RuntimeError: Input type (torch.cuda.FloatTensor) and weight type (torch.FloatTensor) should be the same

thank you for your response. :pray:

Hello pytorch forum, I’d like to ask for the same error message
Here is my code:

from pathlib import Path
import hydra
import numpy as np
import torch
import torchaudio
from omegaconf import DictConfig
from soundfile import write
from torch.utils.data import DataLoader
from tqdm import tqdm

import os
import sys
sys.path.append(os.getcwd())

from clarity.dataset.cec1_dataset_copy import CEC1Dataset
from clarity.enhancer.dnn.mc_conv_tasnet import ConvTasNet
from clarity.enhancer.dsp.filter import AudiometricFIR

@hydra.main(config_path=“.”, config_name=“config”)
def run(cfg: DictConfig) → None:
exp_folder = Path(cfg.path.exp_folder)
output_folder = Path(cfg.path.output_folder)

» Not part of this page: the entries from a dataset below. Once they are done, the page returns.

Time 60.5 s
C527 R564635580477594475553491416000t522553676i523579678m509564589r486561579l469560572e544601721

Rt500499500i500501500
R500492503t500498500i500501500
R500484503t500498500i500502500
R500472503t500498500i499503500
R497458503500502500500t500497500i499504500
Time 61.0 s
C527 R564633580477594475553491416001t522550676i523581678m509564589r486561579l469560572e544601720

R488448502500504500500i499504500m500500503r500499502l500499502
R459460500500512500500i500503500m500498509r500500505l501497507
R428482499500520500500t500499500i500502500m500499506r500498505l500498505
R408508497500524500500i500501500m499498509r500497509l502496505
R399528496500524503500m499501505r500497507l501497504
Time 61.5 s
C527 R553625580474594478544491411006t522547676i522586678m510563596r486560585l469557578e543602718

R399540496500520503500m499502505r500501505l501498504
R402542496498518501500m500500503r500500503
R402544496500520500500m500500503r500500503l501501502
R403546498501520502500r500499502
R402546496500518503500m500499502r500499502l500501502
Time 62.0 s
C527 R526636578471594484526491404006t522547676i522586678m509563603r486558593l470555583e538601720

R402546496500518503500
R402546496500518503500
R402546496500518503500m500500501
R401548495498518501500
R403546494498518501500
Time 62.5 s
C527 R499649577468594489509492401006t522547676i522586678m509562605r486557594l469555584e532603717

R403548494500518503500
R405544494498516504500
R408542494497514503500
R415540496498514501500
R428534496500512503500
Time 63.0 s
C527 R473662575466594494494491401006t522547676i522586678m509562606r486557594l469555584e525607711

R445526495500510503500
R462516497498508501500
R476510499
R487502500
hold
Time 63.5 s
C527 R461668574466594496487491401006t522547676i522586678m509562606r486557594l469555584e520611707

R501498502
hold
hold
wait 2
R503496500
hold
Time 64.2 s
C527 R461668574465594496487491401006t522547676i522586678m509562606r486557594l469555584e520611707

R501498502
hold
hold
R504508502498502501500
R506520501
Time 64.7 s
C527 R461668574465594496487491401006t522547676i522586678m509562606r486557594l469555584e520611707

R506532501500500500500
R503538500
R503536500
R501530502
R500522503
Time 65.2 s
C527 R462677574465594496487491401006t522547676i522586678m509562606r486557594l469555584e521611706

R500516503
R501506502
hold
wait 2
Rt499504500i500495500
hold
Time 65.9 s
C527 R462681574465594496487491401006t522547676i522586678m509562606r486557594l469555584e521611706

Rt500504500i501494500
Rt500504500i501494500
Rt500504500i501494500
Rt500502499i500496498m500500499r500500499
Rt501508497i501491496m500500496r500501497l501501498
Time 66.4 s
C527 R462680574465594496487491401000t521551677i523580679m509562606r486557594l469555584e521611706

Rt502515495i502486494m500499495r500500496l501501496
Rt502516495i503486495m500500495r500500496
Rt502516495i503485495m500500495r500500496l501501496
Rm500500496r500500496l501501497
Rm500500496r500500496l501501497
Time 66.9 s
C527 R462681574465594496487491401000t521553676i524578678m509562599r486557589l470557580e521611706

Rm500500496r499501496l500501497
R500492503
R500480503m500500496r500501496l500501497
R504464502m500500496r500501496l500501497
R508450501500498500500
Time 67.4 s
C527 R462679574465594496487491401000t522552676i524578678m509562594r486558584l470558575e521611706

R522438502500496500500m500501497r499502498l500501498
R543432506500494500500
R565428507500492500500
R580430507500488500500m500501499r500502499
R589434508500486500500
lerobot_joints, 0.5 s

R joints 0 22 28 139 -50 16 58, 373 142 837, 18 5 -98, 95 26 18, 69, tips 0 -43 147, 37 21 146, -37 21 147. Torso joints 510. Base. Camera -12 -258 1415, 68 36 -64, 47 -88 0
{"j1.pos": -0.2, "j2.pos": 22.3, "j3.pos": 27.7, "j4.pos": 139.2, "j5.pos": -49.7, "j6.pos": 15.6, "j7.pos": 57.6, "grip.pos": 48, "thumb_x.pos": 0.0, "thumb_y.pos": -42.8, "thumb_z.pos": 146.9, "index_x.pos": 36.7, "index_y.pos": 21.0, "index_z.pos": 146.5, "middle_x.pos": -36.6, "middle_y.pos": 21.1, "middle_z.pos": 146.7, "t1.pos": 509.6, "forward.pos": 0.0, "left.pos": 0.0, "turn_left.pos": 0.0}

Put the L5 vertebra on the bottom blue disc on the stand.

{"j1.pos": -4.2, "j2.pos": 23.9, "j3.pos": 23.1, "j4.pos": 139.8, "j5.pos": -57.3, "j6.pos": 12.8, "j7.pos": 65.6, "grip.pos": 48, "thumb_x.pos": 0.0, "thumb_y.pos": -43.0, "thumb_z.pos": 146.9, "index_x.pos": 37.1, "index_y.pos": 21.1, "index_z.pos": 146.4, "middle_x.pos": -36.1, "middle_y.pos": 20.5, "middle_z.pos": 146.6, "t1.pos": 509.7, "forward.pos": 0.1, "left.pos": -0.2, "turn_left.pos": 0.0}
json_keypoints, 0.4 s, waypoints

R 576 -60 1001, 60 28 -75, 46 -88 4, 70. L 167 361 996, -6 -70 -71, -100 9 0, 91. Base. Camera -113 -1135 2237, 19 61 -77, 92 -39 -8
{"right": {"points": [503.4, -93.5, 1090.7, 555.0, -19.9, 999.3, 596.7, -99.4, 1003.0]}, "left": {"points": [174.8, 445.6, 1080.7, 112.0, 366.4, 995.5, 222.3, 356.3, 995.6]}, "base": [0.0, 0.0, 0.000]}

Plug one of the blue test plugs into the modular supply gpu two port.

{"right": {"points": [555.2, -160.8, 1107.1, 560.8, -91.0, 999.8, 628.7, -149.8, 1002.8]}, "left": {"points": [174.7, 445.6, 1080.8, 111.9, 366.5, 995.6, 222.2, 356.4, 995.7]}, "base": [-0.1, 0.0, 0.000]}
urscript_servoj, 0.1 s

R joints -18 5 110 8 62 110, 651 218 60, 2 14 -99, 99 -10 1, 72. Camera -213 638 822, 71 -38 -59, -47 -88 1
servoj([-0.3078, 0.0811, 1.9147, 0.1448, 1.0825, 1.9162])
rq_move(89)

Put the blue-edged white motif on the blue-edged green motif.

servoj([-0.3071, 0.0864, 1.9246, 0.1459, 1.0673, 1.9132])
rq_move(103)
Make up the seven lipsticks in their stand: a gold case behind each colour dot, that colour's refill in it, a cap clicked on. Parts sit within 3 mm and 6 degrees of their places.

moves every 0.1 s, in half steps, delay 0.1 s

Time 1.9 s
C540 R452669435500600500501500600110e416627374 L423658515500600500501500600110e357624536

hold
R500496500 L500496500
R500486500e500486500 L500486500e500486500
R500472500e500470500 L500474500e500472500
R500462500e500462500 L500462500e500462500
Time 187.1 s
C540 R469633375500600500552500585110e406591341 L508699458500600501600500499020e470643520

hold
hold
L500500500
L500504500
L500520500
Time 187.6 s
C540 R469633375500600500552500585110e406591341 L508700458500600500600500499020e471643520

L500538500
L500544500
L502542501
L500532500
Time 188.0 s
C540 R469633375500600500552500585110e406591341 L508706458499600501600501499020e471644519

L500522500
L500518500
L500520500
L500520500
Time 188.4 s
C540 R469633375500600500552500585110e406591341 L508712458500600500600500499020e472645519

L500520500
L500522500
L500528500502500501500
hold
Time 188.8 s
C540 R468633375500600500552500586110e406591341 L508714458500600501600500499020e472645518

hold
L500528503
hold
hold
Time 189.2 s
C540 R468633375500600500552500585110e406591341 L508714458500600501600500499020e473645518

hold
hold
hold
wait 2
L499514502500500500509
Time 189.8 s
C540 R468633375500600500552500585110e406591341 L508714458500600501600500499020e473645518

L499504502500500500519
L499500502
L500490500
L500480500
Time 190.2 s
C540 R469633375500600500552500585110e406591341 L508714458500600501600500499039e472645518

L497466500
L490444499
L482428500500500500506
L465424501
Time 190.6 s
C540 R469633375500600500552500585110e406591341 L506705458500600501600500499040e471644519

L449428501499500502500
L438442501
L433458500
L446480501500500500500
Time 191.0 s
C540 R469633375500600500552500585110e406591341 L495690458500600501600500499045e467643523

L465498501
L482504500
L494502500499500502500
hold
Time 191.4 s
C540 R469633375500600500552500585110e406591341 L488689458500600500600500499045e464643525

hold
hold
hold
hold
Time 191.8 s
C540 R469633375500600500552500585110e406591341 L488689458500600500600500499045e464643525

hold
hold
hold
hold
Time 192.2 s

test_set = CEC1Dataset(**cfg.test_dataset)
test_loader = DataLoader(dataset=test_set, **cfg.test_loader)
down_sample = up_sample = None
if cfg.downsample_factor != 1:
    down_sample = torchaudio.transforms.Resample(
        orig_freq=cfg.sample_rate,
        new_freq=cfg.sample_rate // cfg.downsample_factor,
        resampling_method="sinc_interp_hann",
    )
    up_sample = torchaudio.transforms.Resample(
        orig_freq=cfg.sample_rate // cfg.downsample_factor,
        new_freq=cfg.sample_rate,
        resampling_method="sinc_interp_hann",
    )

device = "cuda" if torch.cuda.is_available() else None

with torch.no_grad():
    for batch in tqdm(test_loader, desc="testing"):
        noisy, scene = batch
        out = []
        for ear in ["left", "right"]:
            torch.cuda.empty_cache()
            # load denoising module
            den_model = ConvTasNet(**cfg.mc_conv_tasnet)
            den_model_path = exp_folder / f"{ear}_den/best_model.pth"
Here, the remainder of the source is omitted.